(PNA from Annabel Consuelo J. Petinglay)
SAN JOSE DE BUENAVISTA, Antique — The Office of the Ombudsman suspended anew eight board members of Antique, this time for one year without pay.
The suspension orders were served Monday to the offices of Egidio Elio, Rony Molina, Victor Condez, Alfie Jay Niquia, Mayella Mae Plameras-Ladislao, Plaridel Sanchez IV, Kenneth Dave Gasalao and Julius Cezar Tajanlangit.
The orders dated March 7 cited as reasons grave abuse of authority, grave misconduct and conduct unbecoming of public officers.
Ombudsman Samuel Martires approved the 18-page decision suspending the respondents for their acts of deleting the budget for three solar projects included in the proposed P1.075-billion supplemental budget in 2024.

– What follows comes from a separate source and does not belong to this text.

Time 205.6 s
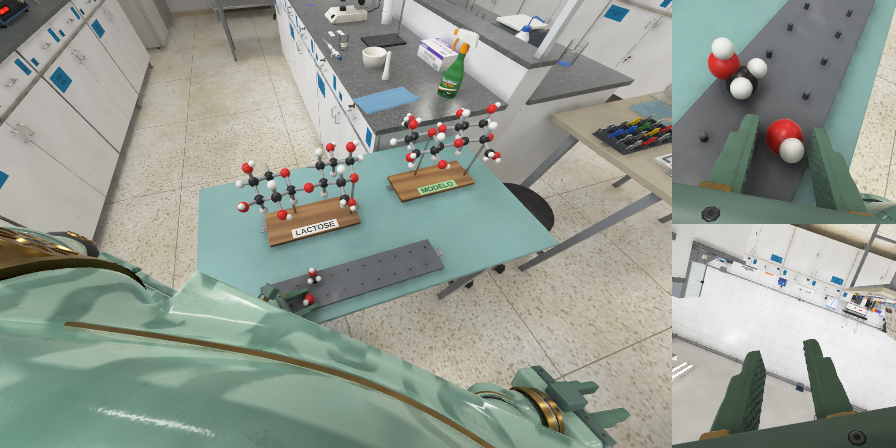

The approval is based upon the recommendation of Graft Investigation and Prosecution Officer III Leilani Tagulao-Marquez and Assistant Ombudsman-Proper Pilarita Lapitan
The “act of respondents in giving zero funding for the three solar projects undermined the power of the LCE (local chief executive) to exercise her or his veto power, which unquestionably amounts to grave abuse of authority and grave misconduct,” read part of the decision.
The Ombudsman said appropriating zero amounts to solar projects cannot be justified as a faithful performance of their sworn duty.
”The Department of Budget and Management states that the appropriation for an item with zero amount is not a valid appropriation because a valid appropriation must necessarily authorize the expenditure of public funds, be it P1 or more,” the Ombudsman ruled.
The provincial board failed to hold its regular session on Monday due to a lack of quorum.
Of the eight respondents, only Elio was present but he left upon knowing of the suspension order, while four were in a convention in Manila.
In August 2024, the same board members were meted out a six-month preventive suspension by the Office of the Ombudsman over their “deliberate action” to delay the P1.07 billion supplemental budget of the province.
They were reinstated following a writ of preliminary injunction issued by the Court of Appeals Fourth Division on November 7 last year.